The worker that kept eating its own memory

10 October 2023

For a few weeks we had a background worker that slowly ate memory until the pod got killed, restarted, and did it all over again. It ran a heavy detection job on video files, so the first guess was that it simply needed more memory. We raised the limit. It still died, just took longer to get there. I spent the better part of a week on this before I actually understood it.

The worker is a Go service. The shape of the job is simple. It picks up a task, downloads a video file to local disk, runs detection on it, writes the result somewhere, and then deletes the temp file. Nothing fancy.

What I assumed

I assumed Go was holding onto memory. Maybe a slice that kept growing, maybe a buffer I forgot to reset between files. The detection step reads a lot of bytes, so it felt plausible that I was loading whole files into memory and not letting them go.

So I went looking there first. I added pprof, took a few heap profiles, and stared at them. The heap looked fine. It went up while a job ran and came back down after. No obvious leak in the Go sense. That was the first dead end, and it cost me a couple of days.

What was actually wrong

The thing I missed was on disk, not in the heap.

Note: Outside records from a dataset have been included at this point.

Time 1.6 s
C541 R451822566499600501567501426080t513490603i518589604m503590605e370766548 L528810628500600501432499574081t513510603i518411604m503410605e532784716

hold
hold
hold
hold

The cleanup that deleted the temp file ran at the end of the function, after detection finished. Like this, roughly:

func process(task Task) error {
    path, err := download(task.URL)
    if err != nil {
        return err
    }

    result, err := detect(path)
    if err != nil {
        return err // file never deleted
    }

    if err := save(result); err != nil {
        return err // file never deleted
    }

    os.Remove(path)
    return nil
}

See the problem. When detection failed partway through (and on some files it did fail), the function returned early. The os.Remove at the bottom never ran. The temp file stayed on disk.

Every failed job left a file behind. Over hours, those files piled up. The pod has a small writable layer, and once that filled we started getting no space left on device. The memory side made it worse because some of those files were being mapped and the page cache filled up too, so the pod looked like it was running out of memory even though my Go heap was healthy.

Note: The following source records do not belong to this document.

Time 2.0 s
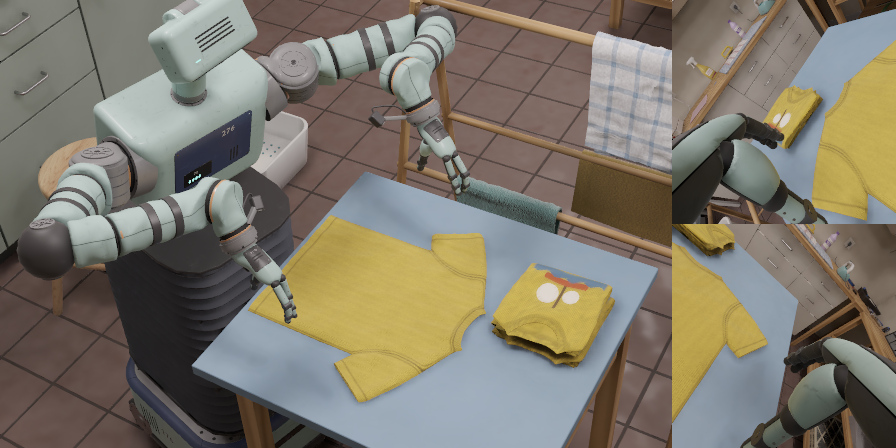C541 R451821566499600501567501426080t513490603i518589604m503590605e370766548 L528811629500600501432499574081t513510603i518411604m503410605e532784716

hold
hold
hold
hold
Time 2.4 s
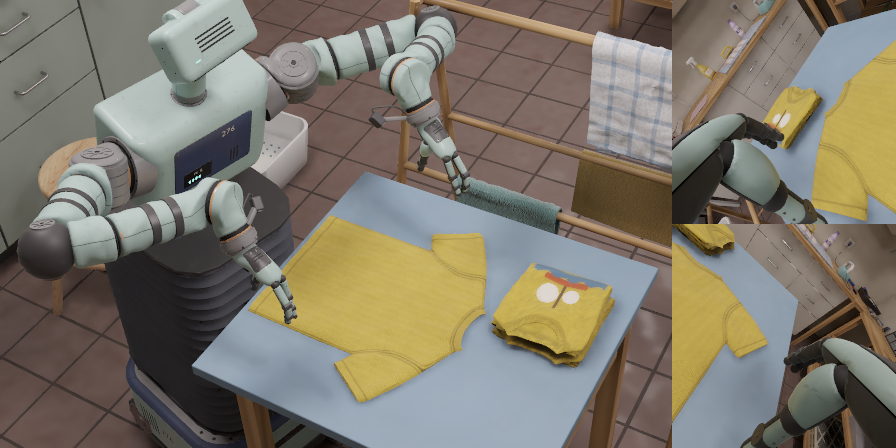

So it was not one problem. It was leftover state on disk that showed up as both a disk error and what looked like a memory problem. Raising the memory limit only delayed the moment the disk filled.

The fix

Make the cleanup run no matter how the function exits. In Go that is what defer is for.

func process(task Task) error {
    path, err := download(task.URL)
    if err != nil {
        return err
    }
    defer os.Remove(path)

    result, err := detect(path)
    if err != nil {
        return err
    }

    return save(result)
}

Now the file is deleted whether detection succeeds, fails, or panics. I moved the defer to right after the download so there is no path where a file is created but not scheduled for removal.

I also added a small startup step that clears the temp directory when the worker boots, so a pod that died mid-job does not start its next life with old junk already sitting there.

After that the memory graph went flat. No more slow climb, no more restarts.

What I would check first next time

OOM is not always “add memory.” Before touching the limit I should have looked at what the pod was actually doing on disk. df -h inside the pod would have shown the disk filling in about thirty seconds. A heap profile is the right tool when the heap is the problem, but I reached for it because it was the tool I knew, not because the evidence pointed there.

The other lesson is plainer. Any code that creates a temp file should schedule its removal on the next line, before the work that might fail. Cleanup that only runs on the happy path is not cleanup.